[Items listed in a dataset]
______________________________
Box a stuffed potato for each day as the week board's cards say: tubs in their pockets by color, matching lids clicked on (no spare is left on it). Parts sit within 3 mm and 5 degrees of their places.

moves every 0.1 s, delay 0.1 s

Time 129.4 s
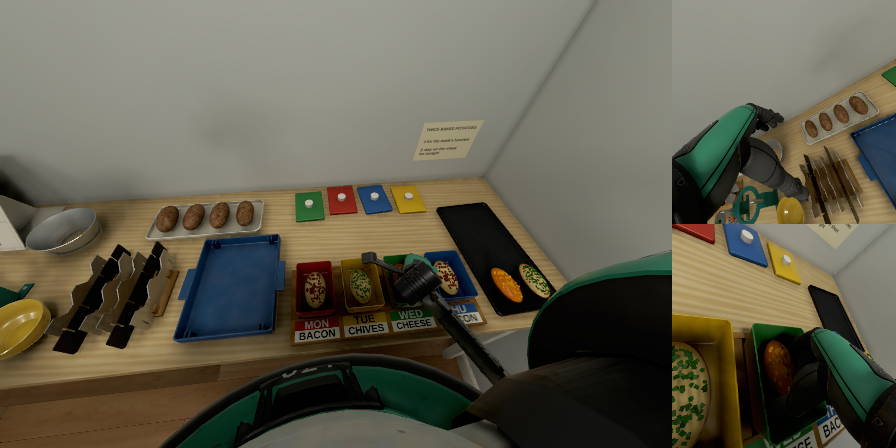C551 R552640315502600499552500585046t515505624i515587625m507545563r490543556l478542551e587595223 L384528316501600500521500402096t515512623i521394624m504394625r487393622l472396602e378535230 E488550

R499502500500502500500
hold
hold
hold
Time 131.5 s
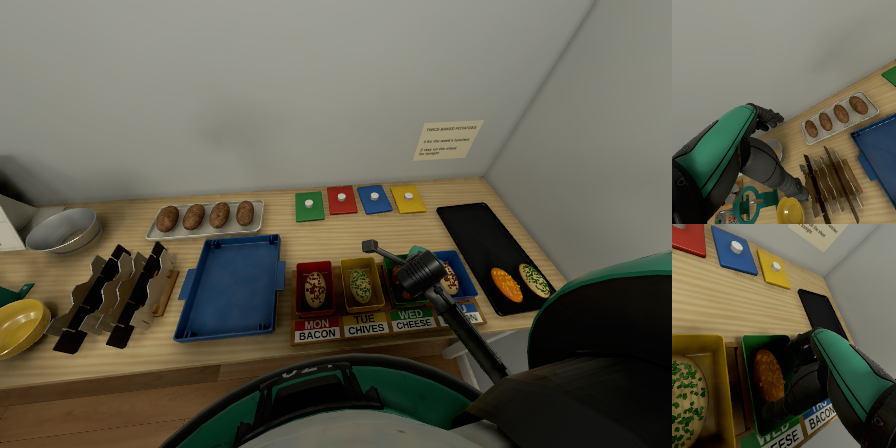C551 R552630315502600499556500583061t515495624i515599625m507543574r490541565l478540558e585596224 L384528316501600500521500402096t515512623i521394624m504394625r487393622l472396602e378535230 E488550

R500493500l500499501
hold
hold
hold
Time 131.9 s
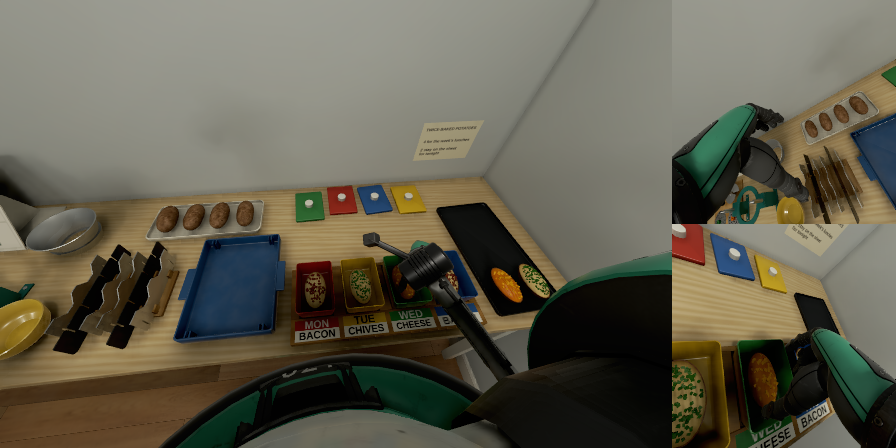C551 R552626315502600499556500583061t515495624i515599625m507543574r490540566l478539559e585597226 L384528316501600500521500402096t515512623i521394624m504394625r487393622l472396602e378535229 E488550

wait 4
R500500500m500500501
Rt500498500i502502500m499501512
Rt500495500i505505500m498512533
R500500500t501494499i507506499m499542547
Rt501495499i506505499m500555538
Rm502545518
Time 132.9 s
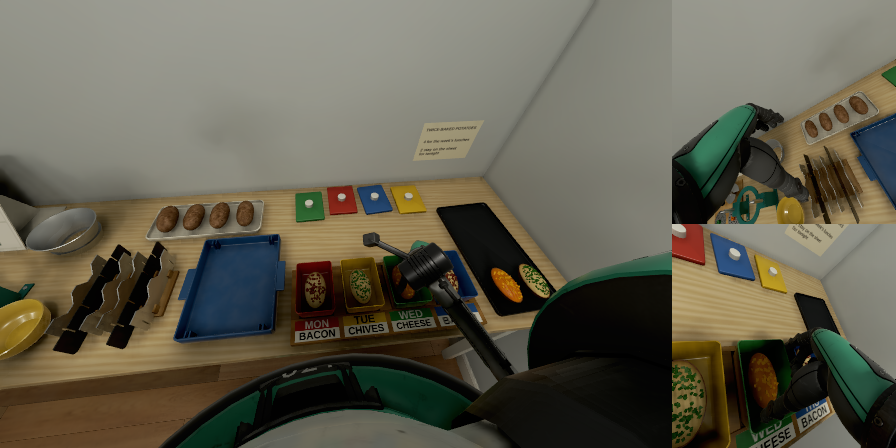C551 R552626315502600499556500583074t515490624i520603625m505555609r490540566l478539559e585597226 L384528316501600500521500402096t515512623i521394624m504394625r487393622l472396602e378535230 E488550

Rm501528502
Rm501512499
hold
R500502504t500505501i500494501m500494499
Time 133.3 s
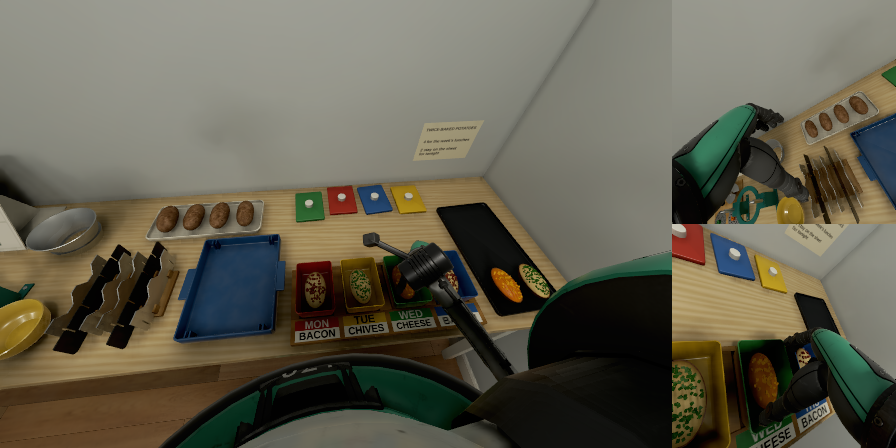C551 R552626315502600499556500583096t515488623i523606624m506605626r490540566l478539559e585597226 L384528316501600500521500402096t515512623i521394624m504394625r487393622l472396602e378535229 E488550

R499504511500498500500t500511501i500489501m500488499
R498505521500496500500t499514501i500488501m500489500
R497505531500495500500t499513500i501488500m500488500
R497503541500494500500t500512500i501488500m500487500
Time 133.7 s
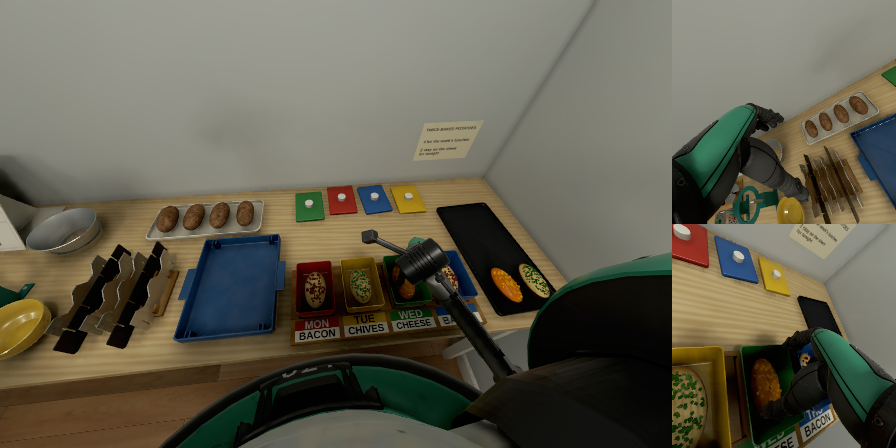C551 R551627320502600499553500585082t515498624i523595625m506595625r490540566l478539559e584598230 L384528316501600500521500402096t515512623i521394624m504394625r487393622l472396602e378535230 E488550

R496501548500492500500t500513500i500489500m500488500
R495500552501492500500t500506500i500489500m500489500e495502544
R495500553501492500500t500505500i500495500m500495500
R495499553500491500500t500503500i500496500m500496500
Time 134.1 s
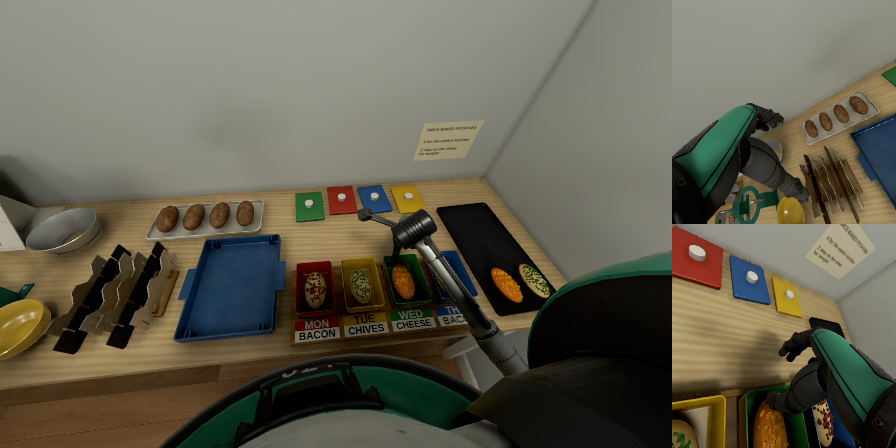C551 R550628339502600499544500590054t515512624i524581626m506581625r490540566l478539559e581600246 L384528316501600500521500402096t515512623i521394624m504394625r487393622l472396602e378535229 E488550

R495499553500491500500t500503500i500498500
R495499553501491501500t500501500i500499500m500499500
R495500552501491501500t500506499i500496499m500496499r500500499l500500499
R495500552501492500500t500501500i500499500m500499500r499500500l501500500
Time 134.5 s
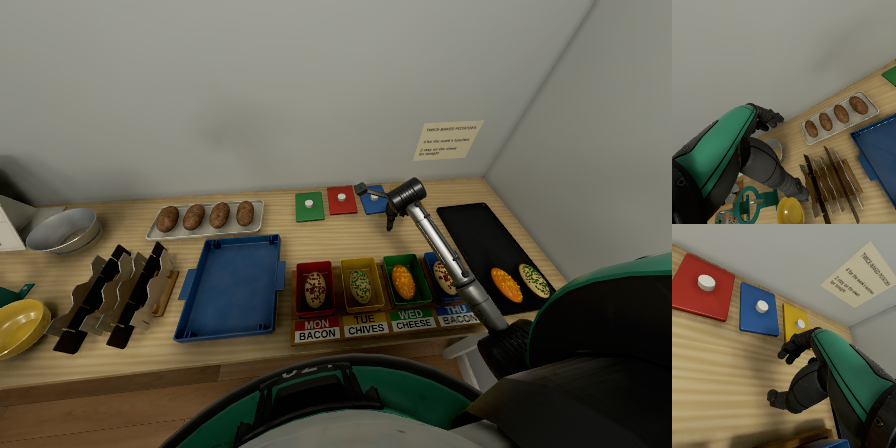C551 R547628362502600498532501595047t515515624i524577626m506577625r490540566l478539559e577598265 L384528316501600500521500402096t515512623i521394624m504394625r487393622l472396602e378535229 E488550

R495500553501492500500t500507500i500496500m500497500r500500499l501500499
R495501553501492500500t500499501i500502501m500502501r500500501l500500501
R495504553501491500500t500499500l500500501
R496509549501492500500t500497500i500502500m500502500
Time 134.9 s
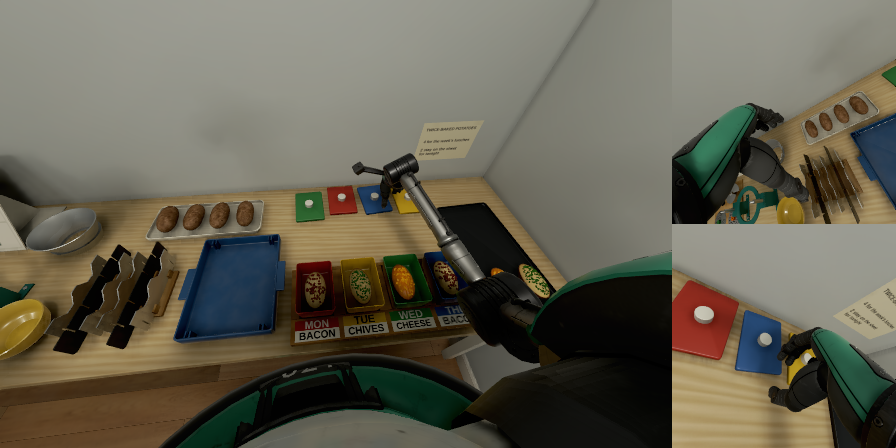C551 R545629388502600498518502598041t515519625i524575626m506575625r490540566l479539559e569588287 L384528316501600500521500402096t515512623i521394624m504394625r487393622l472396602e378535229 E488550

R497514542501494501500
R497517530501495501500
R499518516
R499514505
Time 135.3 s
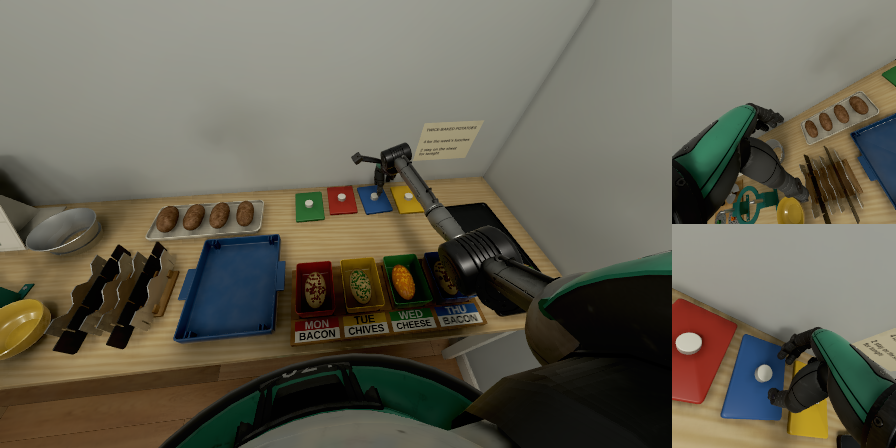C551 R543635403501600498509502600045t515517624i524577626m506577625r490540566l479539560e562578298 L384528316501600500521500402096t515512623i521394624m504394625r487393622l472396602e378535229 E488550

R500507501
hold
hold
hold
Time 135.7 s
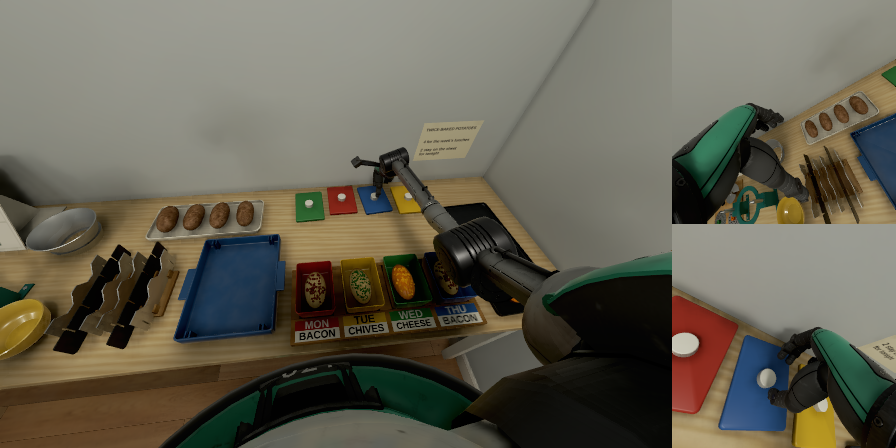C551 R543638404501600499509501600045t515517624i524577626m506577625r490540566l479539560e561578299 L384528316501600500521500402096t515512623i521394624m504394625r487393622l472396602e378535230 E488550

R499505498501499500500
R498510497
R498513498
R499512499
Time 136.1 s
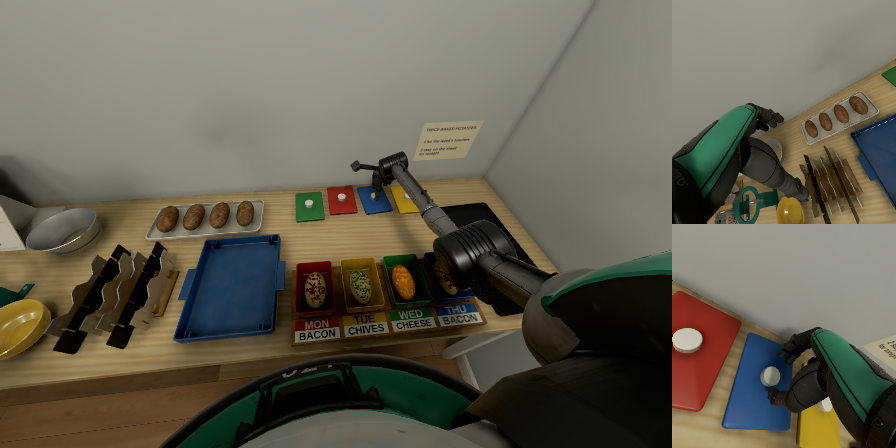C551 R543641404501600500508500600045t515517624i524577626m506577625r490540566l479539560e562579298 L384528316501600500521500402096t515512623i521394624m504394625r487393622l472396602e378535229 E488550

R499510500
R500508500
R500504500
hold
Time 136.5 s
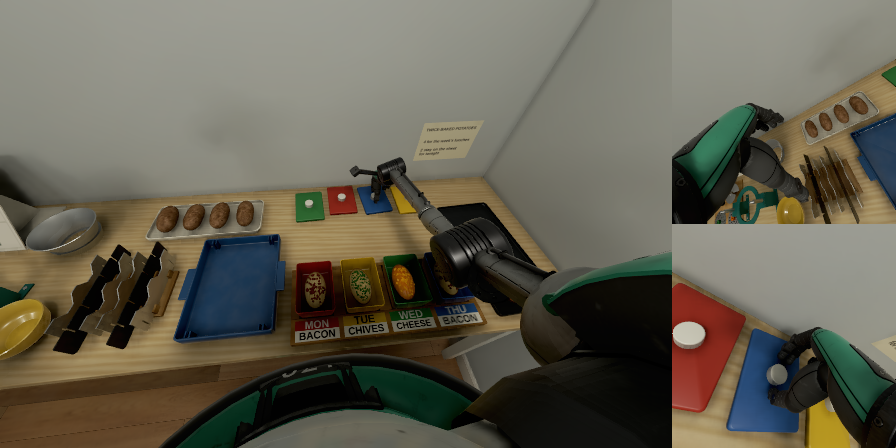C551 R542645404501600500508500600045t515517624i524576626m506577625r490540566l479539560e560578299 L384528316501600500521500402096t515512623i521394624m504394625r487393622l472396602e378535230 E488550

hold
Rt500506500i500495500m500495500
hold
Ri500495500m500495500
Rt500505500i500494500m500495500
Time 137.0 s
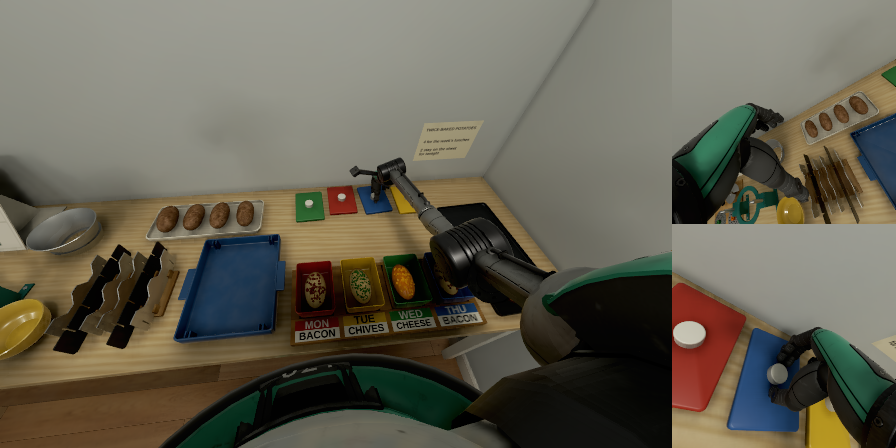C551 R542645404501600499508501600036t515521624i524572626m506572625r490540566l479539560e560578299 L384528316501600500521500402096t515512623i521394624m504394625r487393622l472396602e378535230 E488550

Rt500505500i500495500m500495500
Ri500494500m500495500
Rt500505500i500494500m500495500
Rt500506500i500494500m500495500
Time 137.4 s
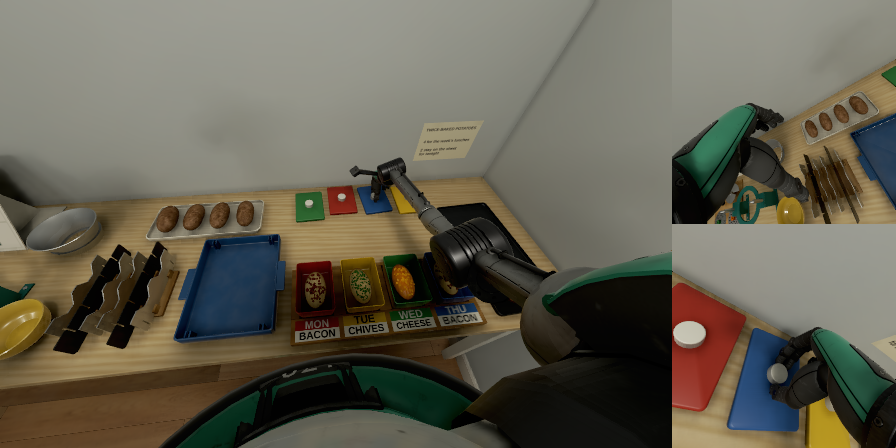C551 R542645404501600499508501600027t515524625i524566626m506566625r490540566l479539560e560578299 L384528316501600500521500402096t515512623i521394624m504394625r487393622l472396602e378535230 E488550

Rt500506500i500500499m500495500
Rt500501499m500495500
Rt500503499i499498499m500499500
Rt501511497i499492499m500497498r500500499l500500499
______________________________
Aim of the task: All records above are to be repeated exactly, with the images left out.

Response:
Box a stuffed potato for each day as the week board's cards say: tubs in their pockets by color, matching lids clicked on (no spare is left on it). Parts sit within 3 mm and 5 degrees of their places.

moves every 0.1 s, delay 0.1 s

Time 129.4 s
C551 R552640315502600499552500585046t515505624i515587625m507545563r490543556l478542551e587595223 L384528316501600500521500402096t515512623i521394624m504394625r487393622l472396602e378535230 E488550

R499502500500502500500
hold
hold
hold
Time 131.5 s
C551 R552630315502600499556500583061t515495624i515599625m507543574r490541565l478540558e585596224 L384528316501600500521500402096t515512623i521394624m504394625r487393622l472396602e378535230 E488550

R500493500l500499501
hold
hold
hold
Time 131.9 s
C551 R552626315502600499556500583061t515495624i515599625m507543574r490540566l478539559e585597226 L384528316501600500521500402096t515512623i521394624m504394625r487393622l472396602e378535229 E488550

wait 4
R500500500m500500501
Rt500498500i502502500m499501512
Rt500495500i505505500m498512533
R500500500t501494499i507506499m499542547
Rt501495499i506505499m500555538
Rm502545518
Time 132.9 s
C551 R552626315502600499556500583074t515490624i520603625m505555609r490540566l478539559e585597226 L384528316501600500521500402096t515512623i521394624m504394625r487393622l472396602e378535230 E488550

Rm501528502
Rm501512499
hold
R500502504t500505501i500494501m500494499
Time 133.3 s
C551 R552626315502600499556500583096t515488623i523606624m506605626r490540566l478539559e585597226 L384528316501600500521500402096t515512623i521394624m504394625r487393622l472396602e378535229 E488550

R499504511500498500500t500511501i500489501m500488499
R498505521500496500500t499514501i500488501m500489500
R497505531500495500500t499513500i501488500m500488500
R497503541500494500500t500512500i501488500m500487500
Time 133.7 s
C551 R551627320502600499553500585082t515498624i523595625m506595625r490540566l478539559e584598230 L384528316501600500521500402096t515512623i521394624m504394625r487393622l472396602e378535230 E488550

R496501548500492500500t500513500i500489500m500488500
R495500552501492500500t500506500i500489500m500489500e495502544
R495500553501492500500t500505500i500495500m500495500
R495499553500491500500t500503500i500496500m500496500
Time 134.1 s
C551 R550628339502600499544500590054t515512624i524581626m506581625r490540566l478539559e581600246 L384528316501600500521500402096t515512623i521394624m504394625r487393622l472396602e378535229 E488550

R495499553500491500500t500503500i500498500
R495499553501491501500t500501500i500499500m500499500
R495500552501491501500t500506499i500496499m500496499r500500499l500500499
R495500552501492500500t500501500i500499500m500499500r499500500l501500500
Time 134.5 s
C551 R547628362502600498532501595047t515515624i524577626m506577625r490540566l478539559e577598265 L384528316501600500521500402096t515512623i521394624m504394625r487393622l472396602e378535229 E488550

R495500553501492500500t500507500i500496500m500497500r500500499l501500499
R495501553501492500500t500499501i500502501m500502501r500500501l500500501
R495504553501491500500t500499500l500500501
R496509549501492500500t500497500i500502500m500502500
Time 134.9 s
C551 R545629388502600498518502598041t515519625i524575626m506575625r490540566l479539559e569588287 L384528316501600500521500402096t515512623i521394624m504394625r487393622l472396602e378535229 E488550

R497514542501494501500
R497517530501495501500
R499518516
R499514505
Time 135.3 s
C551 R543635403501600498509502600045t515517624i524577626m506577625r490540566l479539560e562578298 L384528316501600500521500402096t515512623i521394624m504394625r487393622l472396602e378535229 E488550

R500507501
hold
hold
hold
Time 135.7 s
C551 R543638404501600499509501600045t515517624i524577626m506577625r490540566l479539560e561578299 L384528316501600500521500402096t515512623i521394624m504394625r487393622l472396602e378535230 E488550

R499505498501499500500
R498510497
R498513498
R499512499
Time 136.1 s
C551 R543641404501600500508500600045t515517624i524577626m506577625r490540566l479539560e562579298 L384528316501600500521500402096t515512623i521394624m504394625r487393622l472396602e378535229 E488550

R499510500
R500508500
R500504500
hold
Time 136.5 s
C551 R542645404501600500508500600045t515517624i524576626m506577625r490540566l479539560e560578299 L384528316501600500521500402096t515512623i521394624m504394625r487393622l472396602e378535230 E488550

hold
Rt500506500i500495500m500495500
hold
Ri500495500m500495500
Rt500505500i500494500m500495500
Time 137.0 s
C551 R542645404501600499508501600036t515521624i524572626m506572625r490540566l479539560e560578299 L384528316501600500521500402096t515512623i521394624m504394625r487393622l472396602e378535230 E488550

Rt500505500i500495500m500495500
Ri500494500m500495500
Rt500505500i500494500m500495500
Rt500506500i500494500m500495500
Time 137.4 s
C551 R542645404501600499508501600027t515524625i524566626m506566625r490540566l479539560e560578299 L384528316501600500521500402096t515512623i521394624m504394625r487393622l472396602e378535230 E488550

Rt500506500i500500499m500495500
Rt500501499m500495500
Rt500503499i499498499m500499500
Rt501511497i499492499m500497498r500500499l500500499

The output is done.